DETROIT — One does not, perhaps, consider ceramic objects to be immediately gendered, possess sexuality, or be particularly political. But pottery is one of the oldest practices among humans, and is so rooted in fundamental domestic and utilitarian concerns that there is literally no known human society that has not made vessels of some kind. This was something curator Anders Ruhwald, who has served as artist-in-residence and head of the Ceramics Department at Cranbrook Academy of Art since 2008, held very firmly in mind as he assembled contributors for This is the Living Vessel: person. This is what matters. This is our universe., a group show at Pewabic Pottery — an active pottery studio, showroom, and gallery space, as well as one of Detroit’s oldest businesses — which presents seven artists who express perspectives outside the white/male/heteronormative art world structure, using ceramics as a medium. The show borrows its title from a snippet of text lifted from the introduction to Centering in Pottery, Poetry, and Person by M.C. Richards — a potter, poet, and essayist who taught at the Black Mountain College in the 1940s — and alludes to the most unifying truth of all: that every person is a vessel for a unique expression of life.

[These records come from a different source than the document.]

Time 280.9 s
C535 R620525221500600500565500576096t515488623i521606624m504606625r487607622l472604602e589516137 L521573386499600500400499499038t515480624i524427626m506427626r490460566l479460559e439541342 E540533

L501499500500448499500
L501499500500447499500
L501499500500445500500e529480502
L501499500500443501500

The show is part of a two-way exchange between Pewabic and the Cranbrook Art Museum, which is also showing Simple Forms, Stunning Glazes: The Gerald W. McNeely Collection of Pewabic Pottery, with more than 100 examples of Pewabic pottery (the studio has always produced vessels, but is perhaps best known for its distinctive, jewel-toned array of glazes, which grace many a historic Detroit interior, in tile form) from a recently donated private collection, including works by Pewabic founder Mary Chase Perry Stratton. Cranbrook’s ceramic studio was also founded by a woman, Maija Grotell, sometimes called “the mother of American ceramics,” and the Cranbrook Art Museum hosted a lecture dissecting the work of these two influential studio heads, as well as that of contemporary potter and Living Vessel contributor, Roberto Lugo.